Improve Performance when filtering collection as part of Atlas Vector Search
Adding filters to the $vectorSearch aggregation step should improve performance of vectorSearch given that we are searching over a smaller subset of the collection. Especially if those filters are for fields that we have an index for.
When testing vectorSearch performance, this is not the case:
Our setup:
Index exists with type: vectorSearch, Index Fields: fieldA, fieldB, fieldC. Status is Active.

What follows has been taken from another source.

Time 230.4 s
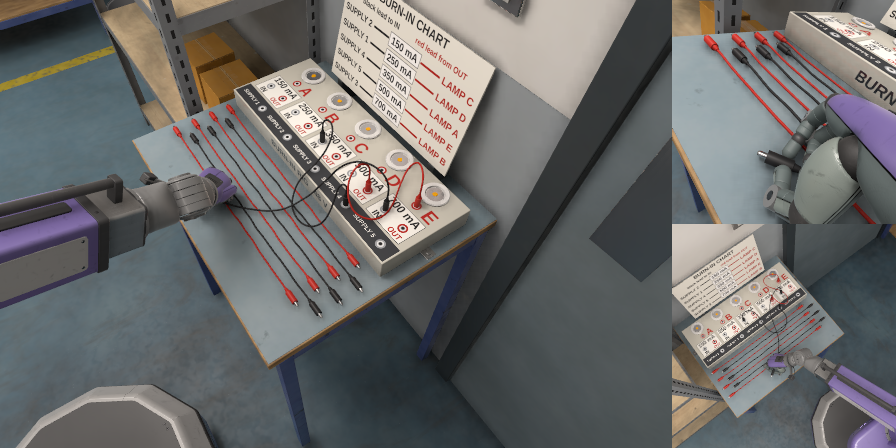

Add this filter to the $vectorSearch aggregation step:
'filter': {
'$and': [
{
‘fieldA’: value1,
‘fieldB’: False,
}
]
},
The original query times are as follows:
P50 Total Query Time: 2.0953004360198975
P95 Total Query Time: 3.579429221153259
P99 Total Query Time: 3.8835108208656313
The query times when filtering is applied are as follows:
P50 Total Query Time: 3.05288302898407
P95 Total Query Time: 4.789729547500606
P99 Total Query Time: 8.064464559555052
-
AdminHenry (Admin, MongoDB) commented
It's possible if you have a filter that is not very selective that the approximate search executes in cycles for a while where each greedy search through the HNSW layers leads to a candidate at the bottom most layer that does not meet the prefilter, causing wasteful similarity comparisons.
Can you share more about how many unique values exist for fieldA?